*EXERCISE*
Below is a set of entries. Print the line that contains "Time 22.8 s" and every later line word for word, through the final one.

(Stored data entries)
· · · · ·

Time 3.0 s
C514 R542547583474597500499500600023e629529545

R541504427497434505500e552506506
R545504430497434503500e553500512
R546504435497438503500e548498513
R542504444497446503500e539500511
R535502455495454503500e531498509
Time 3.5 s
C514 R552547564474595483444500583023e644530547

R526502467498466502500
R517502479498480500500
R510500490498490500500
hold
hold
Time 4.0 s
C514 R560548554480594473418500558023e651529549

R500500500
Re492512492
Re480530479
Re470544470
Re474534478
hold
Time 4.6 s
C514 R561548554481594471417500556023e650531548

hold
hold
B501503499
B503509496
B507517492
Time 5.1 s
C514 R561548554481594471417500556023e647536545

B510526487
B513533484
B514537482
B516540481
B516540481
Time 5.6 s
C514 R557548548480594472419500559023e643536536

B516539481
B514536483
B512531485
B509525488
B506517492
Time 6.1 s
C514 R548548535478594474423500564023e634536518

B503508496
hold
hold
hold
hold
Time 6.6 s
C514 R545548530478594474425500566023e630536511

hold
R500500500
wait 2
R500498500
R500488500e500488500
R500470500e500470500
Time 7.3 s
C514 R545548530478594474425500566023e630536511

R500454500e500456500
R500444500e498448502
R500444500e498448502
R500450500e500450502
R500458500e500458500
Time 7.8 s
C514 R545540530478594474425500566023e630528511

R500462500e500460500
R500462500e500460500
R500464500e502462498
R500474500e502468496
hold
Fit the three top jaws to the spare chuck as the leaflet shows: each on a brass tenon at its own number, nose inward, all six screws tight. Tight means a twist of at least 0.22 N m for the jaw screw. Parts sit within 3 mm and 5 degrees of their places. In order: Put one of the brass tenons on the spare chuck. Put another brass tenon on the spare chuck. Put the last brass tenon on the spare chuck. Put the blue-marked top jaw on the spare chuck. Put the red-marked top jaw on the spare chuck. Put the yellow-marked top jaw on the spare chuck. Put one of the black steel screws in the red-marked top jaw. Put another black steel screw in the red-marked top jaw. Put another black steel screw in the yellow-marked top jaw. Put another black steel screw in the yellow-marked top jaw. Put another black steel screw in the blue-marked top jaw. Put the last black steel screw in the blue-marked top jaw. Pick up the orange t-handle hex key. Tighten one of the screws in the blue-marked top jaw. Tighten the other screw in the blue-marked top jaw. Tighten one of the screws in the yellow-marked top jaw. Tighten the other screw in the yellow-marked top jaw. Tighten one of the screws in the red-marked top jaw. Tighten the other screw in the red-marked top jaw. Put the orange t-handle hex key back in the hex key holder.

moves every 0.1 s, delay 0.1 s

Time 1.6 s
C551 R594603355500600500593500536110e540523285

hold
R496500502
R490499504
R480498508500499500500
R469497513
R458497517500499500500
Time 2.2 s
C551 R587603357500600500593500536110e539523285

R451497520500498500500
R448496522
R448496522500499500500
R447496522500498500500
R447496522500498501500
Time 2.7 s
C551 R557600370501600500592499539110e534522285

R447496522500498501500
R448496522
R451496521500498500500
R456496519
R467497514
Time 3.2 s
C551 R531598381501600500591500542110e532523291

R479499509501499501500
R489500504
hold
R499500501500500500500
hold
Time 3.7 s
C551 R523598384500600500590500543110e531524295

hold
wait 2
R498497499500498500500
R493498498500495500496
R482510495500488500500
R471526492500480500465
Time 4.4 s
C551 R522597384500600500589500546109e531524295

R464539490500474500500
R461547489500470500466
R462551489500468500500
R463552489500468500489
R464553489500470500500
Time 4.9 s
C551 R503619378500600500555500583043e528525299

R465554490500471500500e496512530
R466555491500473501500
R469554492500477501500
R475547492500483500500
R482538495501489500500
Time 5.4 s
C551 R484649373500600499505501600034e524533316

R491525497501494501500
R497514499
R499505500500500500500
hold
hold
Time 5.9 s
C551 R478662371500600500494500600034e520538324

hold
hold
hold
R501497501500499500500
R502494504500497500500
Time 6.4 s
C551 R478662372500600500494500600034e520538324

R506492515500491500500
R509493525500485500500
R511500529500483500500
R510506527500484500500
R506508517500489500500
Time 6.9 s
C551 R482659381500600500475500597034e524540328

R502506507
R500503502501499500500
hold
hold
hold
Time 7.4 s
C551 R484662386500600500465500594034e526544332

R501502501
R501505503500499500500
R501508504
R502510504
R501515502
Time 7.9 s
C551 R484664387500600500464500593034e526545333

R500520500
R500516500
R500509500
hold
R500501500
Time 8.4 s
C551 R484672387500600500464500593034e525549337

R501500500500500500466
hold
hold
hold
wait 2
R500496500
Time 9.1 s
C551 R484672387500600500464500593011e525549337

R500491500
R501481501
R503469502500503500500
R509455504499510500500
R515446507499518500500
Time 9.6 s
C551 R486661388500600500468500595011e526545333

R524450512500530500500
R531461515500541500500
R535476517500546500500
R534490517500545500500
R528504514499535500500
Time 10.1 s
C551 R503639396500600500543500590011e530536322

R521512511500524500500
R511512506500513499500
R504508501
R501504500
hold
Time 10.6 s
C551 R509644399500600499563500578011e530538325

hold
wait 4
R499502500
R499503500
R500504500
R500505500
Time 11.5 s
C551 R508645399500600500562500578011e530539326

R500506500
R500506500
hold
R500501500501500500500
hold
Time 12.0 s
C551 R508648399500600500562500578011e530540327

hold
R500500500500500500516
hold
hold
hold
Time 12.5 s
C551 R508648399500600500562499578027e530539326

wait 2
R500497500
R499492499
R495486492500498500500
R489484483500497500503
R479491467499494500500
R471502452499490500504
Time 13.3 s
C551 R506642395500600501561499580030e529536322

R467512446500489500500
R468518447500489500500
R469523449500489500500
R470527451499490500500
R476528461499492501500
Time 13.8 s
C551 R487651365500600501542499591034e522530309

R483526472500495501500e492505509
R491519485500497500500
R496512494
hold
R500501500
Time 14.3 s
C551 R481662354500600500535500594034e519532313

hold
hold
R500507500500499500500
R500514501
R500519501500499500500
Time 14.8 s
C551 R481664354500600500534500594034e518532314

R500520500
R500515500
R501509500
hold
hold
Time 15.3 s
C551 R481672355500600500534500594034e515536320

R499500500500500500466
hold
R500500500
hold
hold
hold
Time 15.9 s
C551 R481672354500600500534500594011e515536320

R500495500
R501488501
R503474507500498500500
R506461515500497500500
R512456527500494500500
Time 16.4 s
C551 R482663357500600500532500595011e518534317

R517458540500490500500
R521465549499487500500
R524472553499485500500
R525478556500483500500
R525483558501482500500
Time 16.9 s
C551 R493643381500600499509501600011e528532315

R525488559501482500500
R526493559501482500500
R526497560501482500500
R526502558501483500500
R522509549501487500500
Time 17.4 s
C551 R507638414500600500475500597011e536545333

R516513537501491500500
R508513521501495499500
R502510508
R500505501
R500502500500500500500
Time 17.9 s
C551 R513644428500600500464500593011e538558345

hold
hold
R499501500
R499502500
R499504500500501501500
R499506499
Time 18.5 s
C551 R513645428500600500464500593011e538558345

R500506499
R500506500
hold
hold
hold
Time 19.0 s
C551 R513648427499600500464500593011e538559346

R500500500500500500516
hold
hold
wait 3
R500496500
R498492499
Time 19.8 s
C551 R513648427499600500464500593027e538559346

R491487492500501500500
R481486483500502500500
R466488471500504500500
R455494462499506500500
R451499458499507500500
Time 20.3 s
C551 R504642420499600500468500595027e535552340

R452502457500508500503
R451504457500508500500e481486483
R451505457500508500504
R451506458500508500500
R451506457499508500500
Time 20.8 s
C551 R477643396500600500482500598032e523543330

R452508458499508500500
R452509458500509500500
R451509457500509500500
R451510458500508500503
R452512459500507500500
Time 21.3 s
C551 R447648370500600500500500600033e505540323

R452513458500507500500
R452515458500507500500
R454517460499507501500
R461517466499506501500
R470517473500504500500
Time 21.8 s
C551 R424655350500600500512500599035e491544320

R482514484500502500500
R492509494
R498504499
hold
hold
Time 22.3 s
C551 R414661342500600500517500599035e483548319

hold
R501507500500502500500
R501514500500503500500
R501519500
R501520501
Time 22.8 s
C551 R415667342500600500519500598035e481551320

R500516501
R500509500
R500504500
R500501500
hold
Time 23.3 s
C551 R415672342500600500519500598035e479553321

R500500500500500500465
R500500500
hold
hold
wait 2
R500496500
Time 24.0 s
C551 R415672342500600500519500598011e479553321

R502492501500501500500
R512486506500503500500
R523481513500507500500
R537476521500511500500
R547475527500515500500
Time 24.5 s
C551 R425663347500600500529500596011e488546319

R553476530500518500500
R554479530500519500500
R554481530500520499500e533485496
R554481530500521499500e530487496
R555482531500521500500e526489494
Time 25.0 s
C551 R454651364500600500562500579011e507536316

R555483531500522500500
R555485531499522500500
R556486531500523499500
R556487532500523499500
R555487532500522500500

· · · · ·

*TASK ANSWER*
Time 22.8 s
C551 R415667342500600500519500598035e481551320

R500516501
R500509500
R500504500
R500501500
hold
Time 23.3 s
C551 R415672342500600500519500598035e479553321

R500500500500500500465
R500500500
hold
hold
wait 2
R500496500
Time 24.0 s
C551 R415672342500600500519500598011e479553321

R502492501500501500500
R512486506500503500500
R523481513500507500500
R537476521500511500500
R547475527500515500500
Time 24.5 s
C551 R425663347500600500529500596011e488546319

R553476530500518500500
R554479530500519500500
R554481530500520499500e533485496
R554481530500521499500e530487496
R555482531500521500500e526489494
Time 25.0 s
C551 R454651364500600500562500579011e507536316

R555483531500522500500
R555485531499522500500
R556486531500523499500
R556487532500523499500
R555487532500522500500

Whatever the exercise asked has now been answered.